I would say even if they can’t be discovered in the same way doesn’t mean morality can’t be objective. I know this can be dismissed as mere practicality rather than evidence of morality being objective but I highly doubt that outside of fiction you could find any kind of actual society that didn’t have basic moral beliefs remotely like ours. Basic beliefs like the value of life, it’s wrong to hurt people for no good reason, it’s wrong to lie and betray people for your own gain, it’s good to help others etc. There’s a reason why even the most monstrous societies in history still executed, imprisoned or exiled the likes of Bundy, Whitman, Dahmer, Dillinger etc. A society that didn’t have any kind of benevolent moral principles whatsoever would never form in the first place and they’d be stuck in a state of complete anarchy and bloodshed. You’d be describing a nightmare realm of demons and psychopaths rather than real world biological entities that could feasibly exist and build a functioning civilization.

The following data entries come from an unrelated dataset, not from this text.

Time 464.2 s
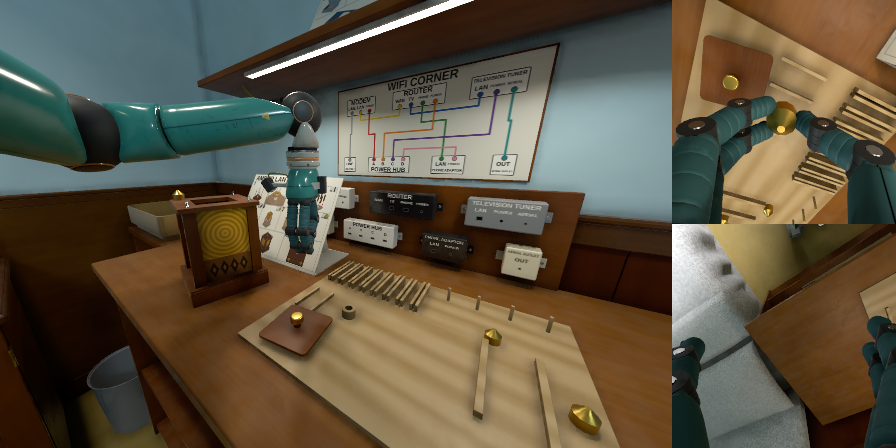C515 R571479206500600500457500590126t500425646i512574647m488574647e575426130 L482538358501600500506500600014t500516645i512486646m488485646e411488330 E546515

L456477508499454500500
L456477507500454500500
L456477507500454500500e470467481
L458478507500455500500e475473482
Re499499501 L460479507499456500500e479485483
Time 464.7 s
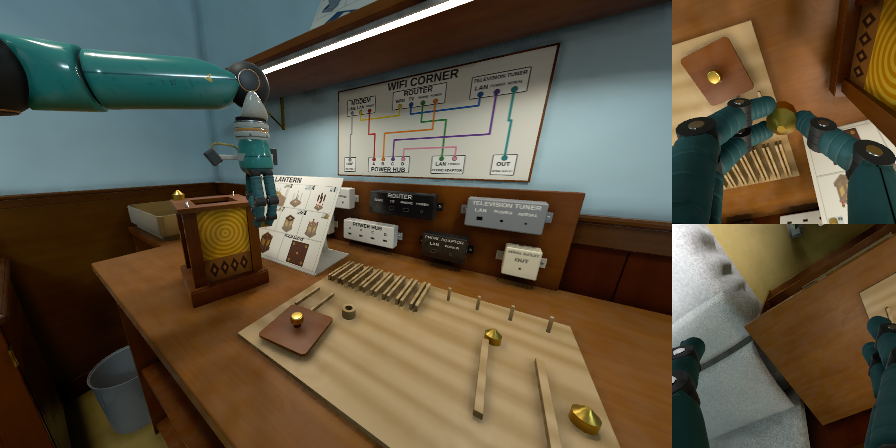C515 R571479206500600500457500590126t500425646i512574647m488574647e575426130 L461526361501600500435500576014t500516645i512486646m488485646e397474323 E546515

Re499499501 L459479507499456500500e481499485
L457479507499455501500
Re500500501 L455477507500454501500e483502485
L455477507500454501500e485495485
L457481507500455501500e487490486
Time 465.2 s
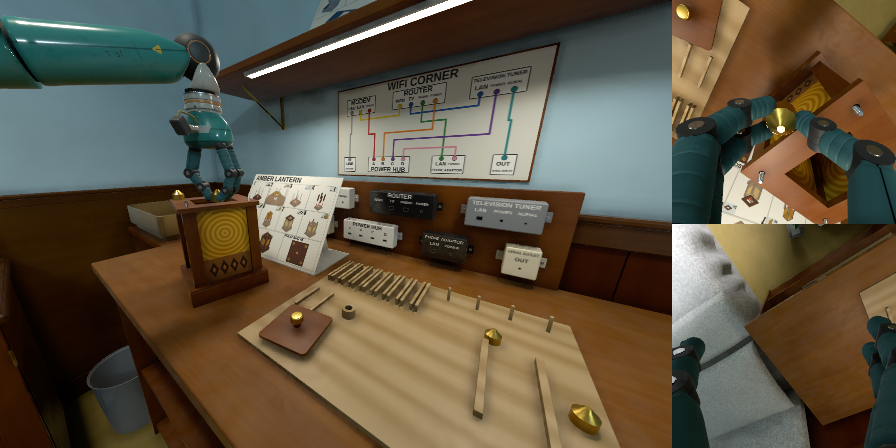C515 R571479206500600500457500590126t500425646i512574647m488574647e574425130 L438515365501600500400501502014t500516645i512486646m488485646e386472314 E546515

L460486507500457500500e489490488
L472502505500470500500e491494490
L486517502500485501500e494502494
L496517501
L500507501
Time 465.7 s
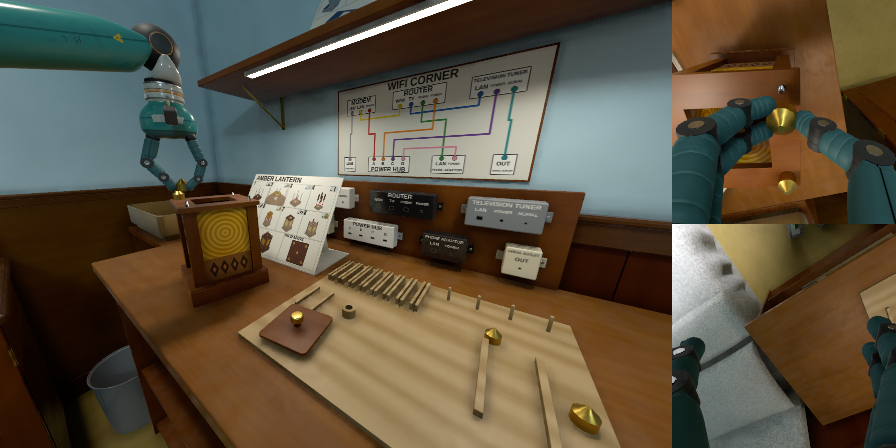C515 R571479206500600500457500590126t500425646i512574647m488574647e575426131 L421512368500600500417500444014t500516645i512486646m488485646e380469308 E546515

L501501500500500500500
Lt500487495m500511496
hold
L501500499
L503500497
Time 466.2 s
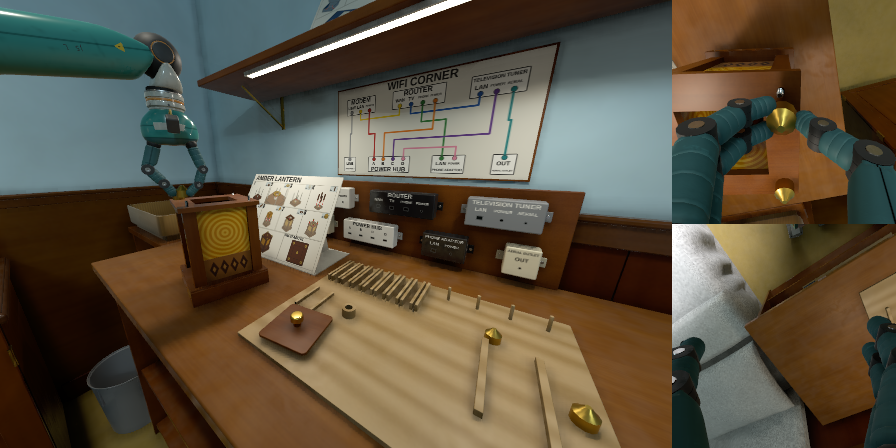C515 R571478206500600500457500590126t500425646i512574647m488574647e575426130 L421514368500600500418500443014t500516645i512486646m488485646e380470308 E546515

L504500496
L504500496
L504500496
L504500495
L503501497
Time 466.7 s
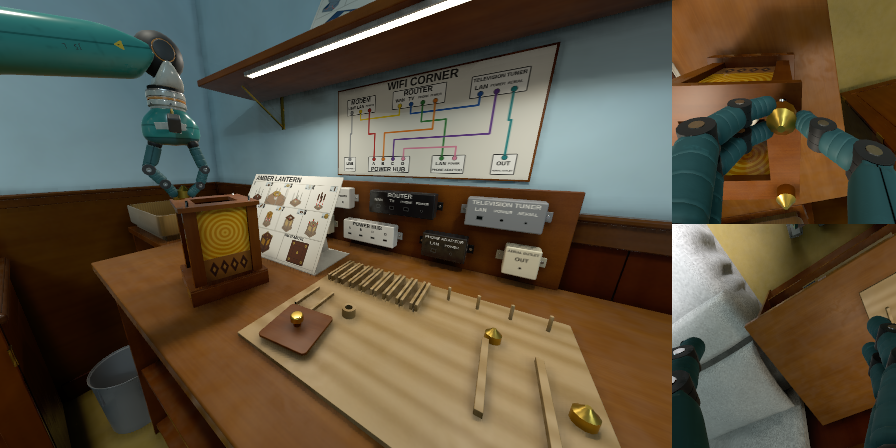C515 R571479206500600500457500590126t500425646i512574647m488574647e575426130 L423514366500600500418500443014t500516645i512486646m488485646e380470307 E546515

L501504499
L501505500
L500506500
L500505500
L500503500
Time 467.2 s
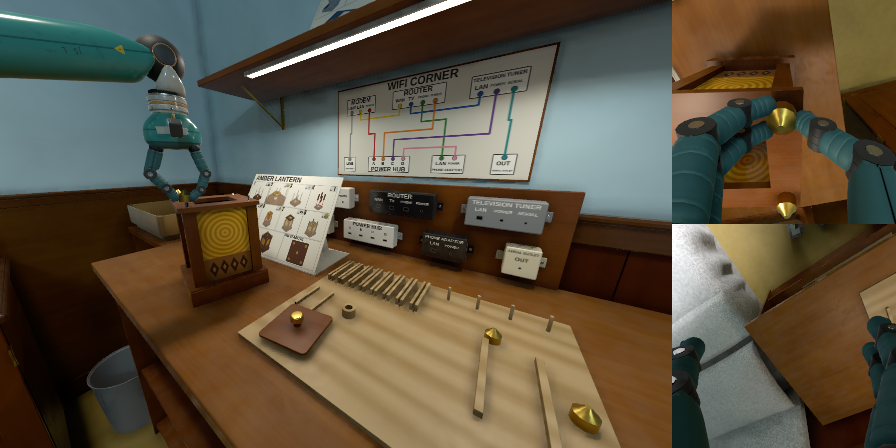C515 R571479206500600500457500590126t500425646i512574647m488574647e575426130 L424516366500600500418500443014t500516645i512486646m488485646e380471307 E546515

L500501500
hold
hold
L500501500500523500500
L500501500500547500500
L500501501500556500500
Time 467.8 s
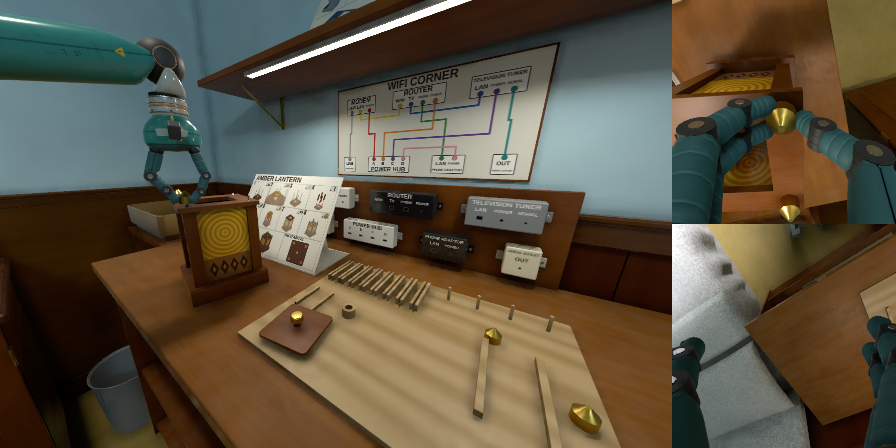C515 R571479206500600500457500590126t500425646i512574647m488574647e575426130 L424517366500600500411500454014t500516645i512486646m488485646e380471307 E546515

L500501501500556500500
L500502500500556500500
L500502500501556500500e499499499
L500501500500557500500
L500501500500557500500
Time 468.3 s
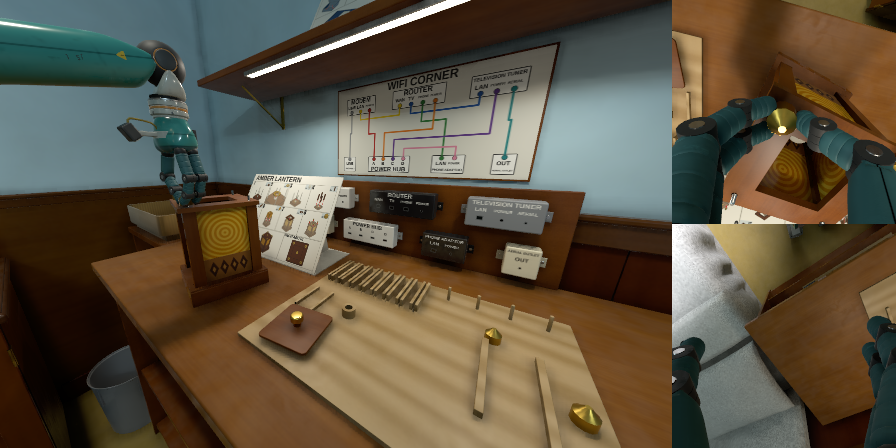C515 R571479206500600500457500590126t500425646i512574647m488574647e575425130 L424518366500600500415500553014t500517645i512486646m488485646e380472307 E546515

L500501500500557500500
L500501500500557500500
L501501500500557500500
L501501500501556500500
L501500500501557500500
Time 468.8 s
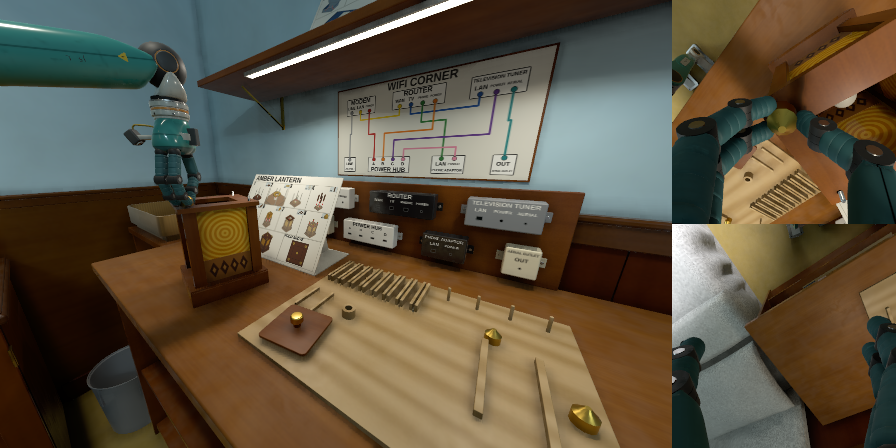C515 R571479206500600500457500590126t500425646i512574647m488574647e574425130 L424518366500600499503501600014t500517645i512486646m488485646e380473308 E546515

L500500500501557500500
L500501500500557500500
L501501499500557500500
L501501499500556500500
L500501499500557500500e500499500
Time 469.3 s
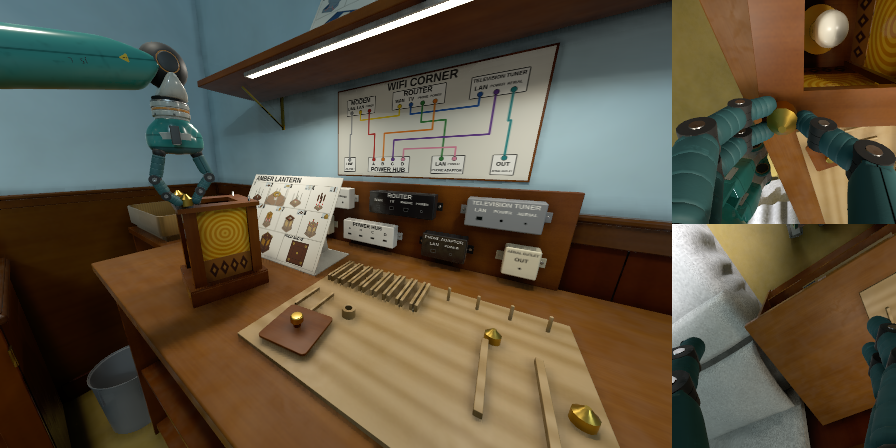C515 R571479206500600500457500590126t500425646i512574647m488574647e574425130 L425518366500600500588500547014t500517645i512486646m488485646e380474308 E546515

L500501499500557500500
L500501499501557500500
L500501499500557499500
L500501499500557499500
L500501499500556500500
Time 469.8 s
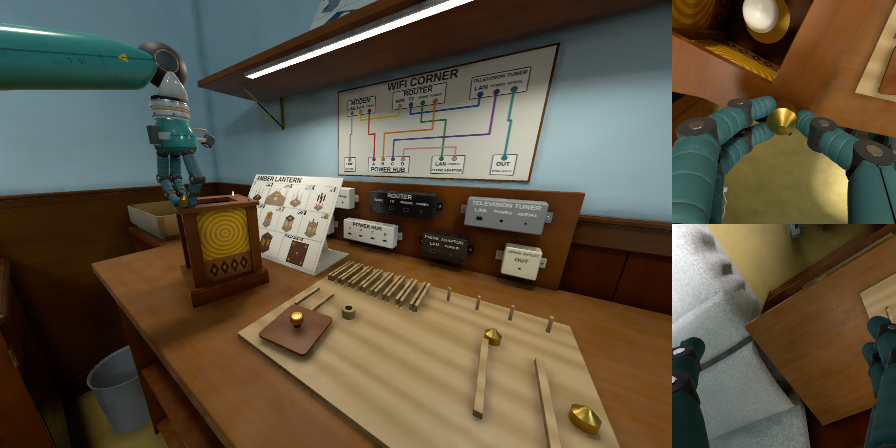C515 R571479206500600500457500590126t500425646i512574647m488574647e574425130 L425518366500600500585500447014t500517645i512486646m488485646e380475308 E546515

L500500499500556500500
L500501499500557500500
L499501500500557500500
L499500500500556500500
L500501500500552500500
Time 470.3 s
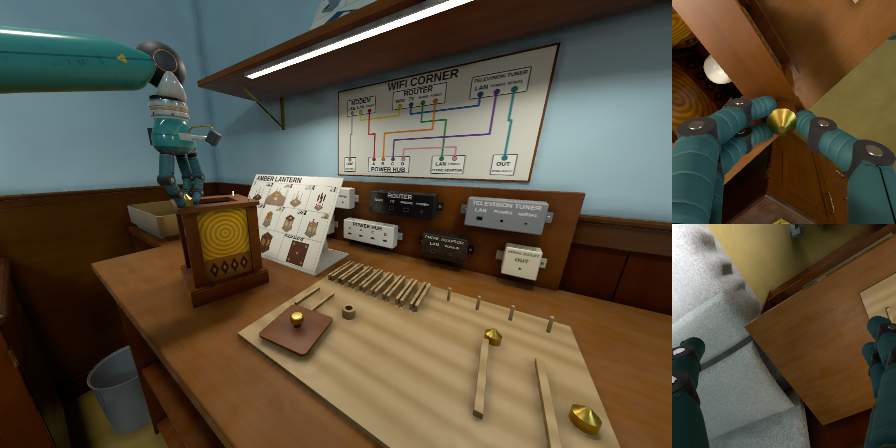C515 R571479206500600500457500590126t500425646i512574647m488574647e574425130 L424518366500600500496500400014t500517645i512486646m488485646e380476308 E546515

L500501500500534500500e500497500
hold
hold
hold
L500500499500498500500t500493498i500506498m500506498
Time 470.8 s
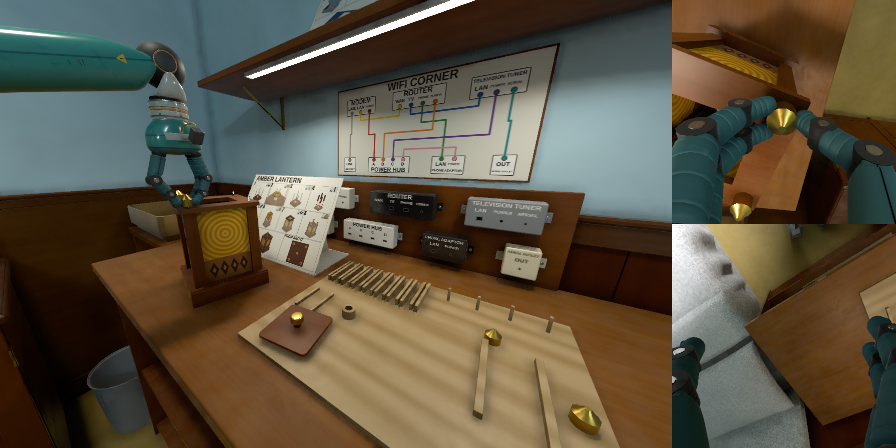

As I said above, a society built by super-intelligent ants might have a very, very different view of individuality, the value of life (of the drones or workers or whatever), etc. I don’t know why you discount what fiction can add to this – science fiction in particular is a great way think about how different beings might set up their own, completely different, morality framework.

If people were some sort of hive mind, like the Borg, then they wouldn’t necessarily care about individuals at all. Intelligent, but non-social, species may care more about territory than murder.

You say so, but so far, you’ve only described how to measure smoke, not fire. Indeed, I rather think the idea of measuring experiential states is a conceptual confusion: it’s our knowledge of them that makes any measurement possible in the first place. I know what my smoke detector reads because I have an experience of that smoke detector, which I know the same direct way I know any experience, without the intermediary of measurement. Otherwise, I’d just be stuck in an infinite regress of measurements; experience is what grounds this.

Sure, but that leaves us in no worse a way than we are with respect to anything supposedly objective. All knowledge of the outside world is subjective and might be nothing more than a hallucination, or the machinations of some Cartesian demon. If anything, then non-empirical knowledge, like knowledge about numbers, seems way more reliable in such a scenario.